Divorce is the legal way to terminate marital obligations between two persons. In India the divorce can be in two forms- one obtained through mutual consent and other the contested divorce.

Divorce by mutual consent is a legal process of separation after marriage, when both the parties (husband and wife) wants to separate with their own will and terminate the discharge of marital obligations towards each other.

The contested divorce is the type in which the spouses cannot arrive at an agreement on one or more key issues in order to conclusively terminate their marriage. This type of divorce usually happens because of fault of either one or both of the spouses. 

The major grounds on which contested divorce is broadly filed are :-

  1. Cruelty
  2.  Adultery
  3.  Desertion
  4. Conversion
  5. Mental Disorder
  6.  Communicable Disease
  7. Renunciation of the World
  8. Presumption of Death

The above grounds are most commonly found in all divorce laws prevalent in the country. The application of the divorce laws is based on the religion to which the parties are adhering or confirming to..

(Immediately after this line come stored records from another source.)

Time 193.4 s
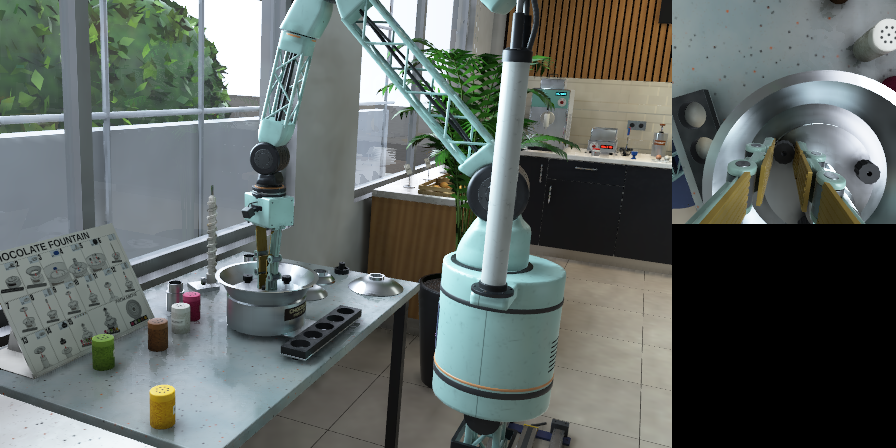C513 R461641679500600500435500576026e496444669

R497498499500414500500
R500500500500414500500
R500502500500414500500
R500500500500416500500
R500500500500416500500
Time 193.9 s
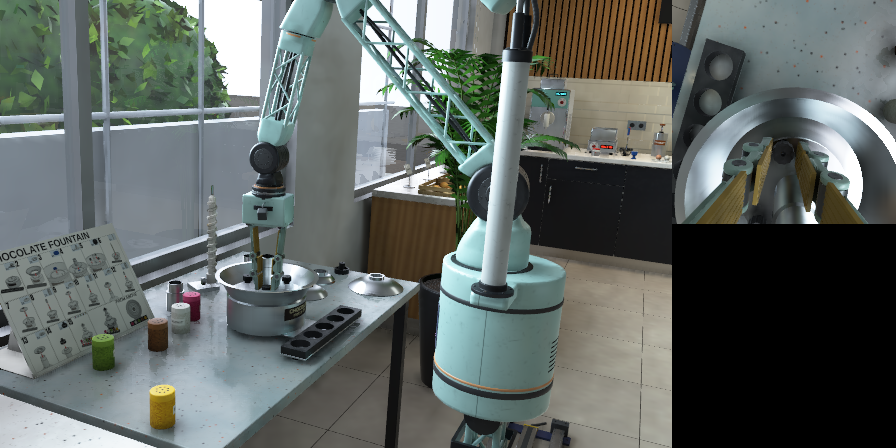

Pieces of different legislative enactments under which a divorce -either mutual or contested is filed in Court

  1. Divorce laws for Hindus including Sikhs, Jains and Buddhists are provided under the Hindu Marriage Act, 1955
  2. Divorce laws for Christians are governed under the Indian Divorce Act, 1869
  3. Divorce laws for Muslims are governed under their personal laws of Divorce and Dissolution of Marriage Act, 1939 and the Muslim Women (Protection of Rights on Divorce) Act, 1986.
  4. Divorce laws for all the inter-religion marriages are governed under a secular law i.e. the Special Marriage Act, 1954.
  5. The Parsi Marriage and Divorce Act, 1936.